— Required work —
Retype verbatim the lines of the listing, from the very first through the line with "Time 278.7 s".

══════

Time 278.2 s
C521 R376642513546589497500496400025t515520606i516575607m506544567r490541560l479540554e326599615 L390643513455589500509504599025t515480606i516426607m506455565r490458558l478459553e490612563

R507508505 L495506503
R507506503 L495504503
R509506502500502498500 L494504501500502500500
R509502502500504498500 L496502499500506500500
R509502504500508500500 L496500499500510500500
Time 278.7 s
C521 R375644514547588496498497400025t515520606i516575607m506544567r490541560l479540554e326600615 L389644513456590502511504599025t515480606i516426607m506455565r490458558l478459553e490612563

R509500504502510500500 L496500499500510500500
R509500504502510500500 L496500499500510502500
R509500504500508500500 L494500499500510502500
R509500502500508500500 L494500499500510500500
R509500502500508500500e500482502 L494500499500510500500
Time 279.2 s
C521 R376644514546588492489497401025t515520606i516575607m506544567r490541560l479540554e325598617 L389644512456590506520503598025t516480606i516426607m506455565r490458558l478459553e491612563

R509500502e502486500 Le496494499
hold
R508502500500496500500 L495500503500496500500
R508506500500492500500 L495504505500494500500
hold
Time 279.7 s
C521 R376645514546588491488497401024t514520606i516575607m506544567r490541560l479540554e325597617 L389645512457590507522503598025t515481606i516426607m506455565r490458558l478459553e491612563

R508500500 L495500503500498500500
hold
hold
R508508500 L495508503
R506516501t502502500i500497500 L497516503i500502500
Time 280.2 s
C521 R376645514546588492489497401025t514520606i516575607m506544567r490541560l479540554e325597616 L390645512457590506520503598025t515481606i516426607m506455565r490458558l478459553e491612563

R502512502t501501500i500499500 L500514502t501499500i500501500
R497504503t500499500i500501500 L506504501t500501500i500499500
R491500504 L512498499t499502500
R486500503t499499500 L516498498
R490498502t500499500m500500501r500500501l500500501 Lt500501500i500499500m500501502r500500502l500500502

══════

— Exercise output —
Time 278.2 s
C521 R376642513546589497500496400025t515520606i516575607m506544567r490541560l479540554e326599615 L390643513455589500509504599025t515480606i516426607m506455565r490458558l478459553e490612563

R507508505 L495506503
R507506503 L495504503
R509506502500502498500 L494504501500502500500
R509502502500504498500 L496502499500506500500
R509502504500508500500 L496500499500510500500
Time 278.7 s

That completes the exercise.